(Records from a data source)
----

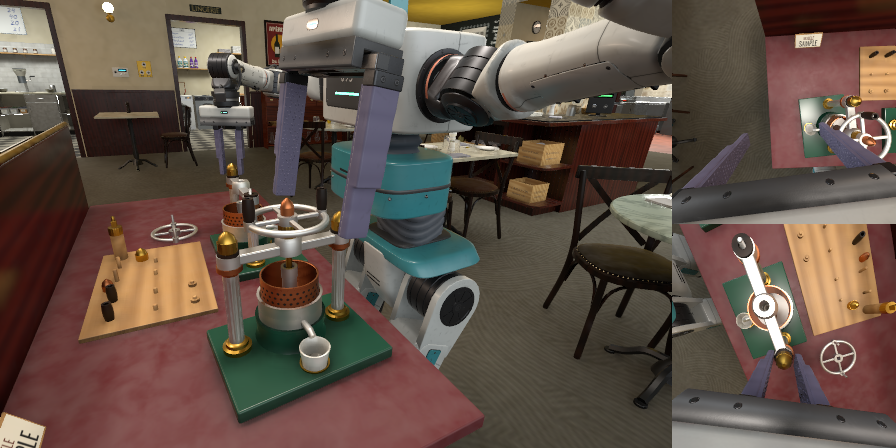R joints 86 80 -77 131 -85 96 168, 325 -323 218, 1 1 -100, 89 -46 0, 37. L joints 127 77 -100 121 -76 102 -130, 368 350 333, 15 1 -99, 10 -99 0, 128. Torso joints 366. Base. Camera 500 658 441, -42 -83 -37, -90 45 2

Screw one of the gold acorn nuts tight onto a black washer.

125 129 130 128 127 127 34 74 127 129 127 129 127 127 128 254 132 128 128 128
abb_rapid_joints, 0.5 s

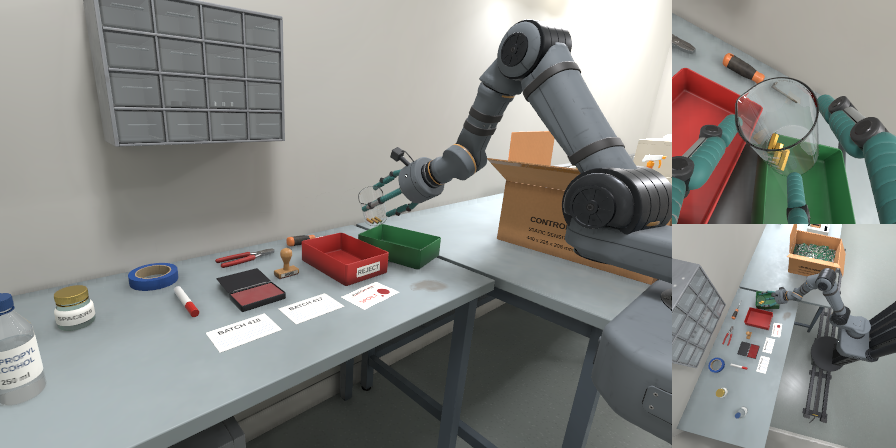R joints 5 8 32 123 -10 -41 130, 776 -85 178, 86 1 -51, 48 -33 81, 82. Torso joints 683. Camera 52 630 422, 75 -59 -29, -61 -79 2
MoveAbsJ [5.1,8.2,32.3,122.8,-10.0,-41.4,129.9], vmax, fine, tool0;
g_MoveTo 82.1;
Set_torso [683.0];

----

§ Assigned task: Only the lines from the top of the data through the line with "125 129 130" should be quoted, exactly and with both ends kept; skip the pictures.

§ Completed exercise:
R joints 86 80 -77 131 -85 96 168, 325 -323 218, 1 1 -100, 89 -46 0, 37. L joints 127 77 -100 121 -76 102 -130, 368 350 333, 15 1 -99, 10 -99 0, 128. Torso joints 366. Base. Camera 500 658 441, -42 -83 -37, -90 45 2

Screw one of the gold acorn nuts tight onto a black washer.

125 129 130 128 127 127 34 74 127 129 127 129 127 127 128 254 132 128 128 128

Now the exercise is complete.